PostgreSQL archiver failure
We've got an alert that disk space on a server with a production database is running low.
We have a separate partition (and separate physical SSDs) that stores PostgreSQL
data (/var/lib/postgres/
), so that nothing can interfere with PG, and this
partition was running low on free space. Database size was pretty stable at
3.5 TB, but WALs were accumulating and we already had 2+ terabytes of them. We
have archive_mode = on
(docs
here)
that sends completed WAL segments to archive storage by running
archive_command
(we're using wal-g 0.22.2).
Looks like it wasn't succeeding for some reason.
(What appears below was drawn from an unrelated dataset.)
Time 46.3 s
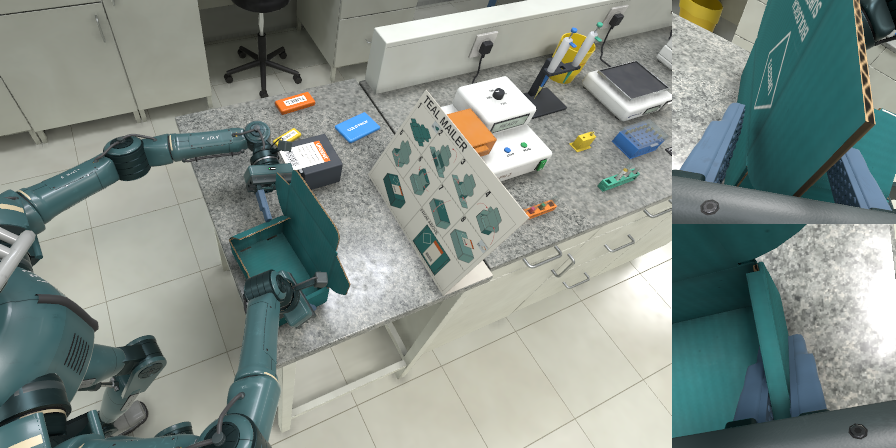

Our monitoring suggested that WAL accumulation started on Thursday, around 12:30
UTC. We could afford to lose these WALs, so we tried to change archive_command
to /bin/true
and reload the config, but it did nothing and WALs kept
accumulating, instead of disappearing like we expected them to.
We turned off a write-heavy workload that generated most of those WALs to buy us more time and tried to understand what was happening. We looked through logs (nothing), poured through documentation — learned nothing useful from it.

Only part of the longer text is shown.